I plan to continue with the exploratory experimental work, adding materials to the growing process and manipulating the drying process. I want to see how adding things such as salt, natural materials and heavy metal impact on the Kombucha and whether it continues to grow around objects.

In some of my experiments, I was quite intrigued by the salt crystal growth on the Kombucha fabric and so I also intend to explore this further.

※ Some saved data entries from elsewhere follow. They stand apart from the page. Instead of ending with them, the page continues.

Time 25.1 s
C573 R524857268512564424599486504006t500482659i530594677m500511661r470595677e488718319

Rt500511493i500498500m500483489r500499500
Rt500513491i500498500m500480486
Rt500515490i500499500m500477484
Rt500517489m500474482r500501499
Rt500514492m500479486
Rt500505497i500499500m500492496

I hope you’ll stay with me through the next stage of the journey….

 

4 thoughts on “The Learning Curve is a Spiral

  1. As a non-art person, I find this a fascinating blog. I love the way in which this grows organically, both in you mind and literally. What intrigues me is the way in which you have these imaginative flights of fancy which are then combined with painstaking experimentation that is controlled and precise. Your theories act as a source of inspiration for the discovery of patterns that bring understanding and then generate more theories! Is this perhaps an abductive approach to art?

    Liked by 2 people

  2. Your latest blog shows how much progress you are making in exploring the possibilities of your Kombucha. It seems to be moving on from what appears to be simply rather rubbery fabric to one which will allow all manner of manipulations – the sewn pieces for instance, give the idea of how you are working with it to exploit its potential. I have enjoyed the layout of the blog, showing the scientific approach you have used in spite of difficulties. I look forward to reading more of your adventure!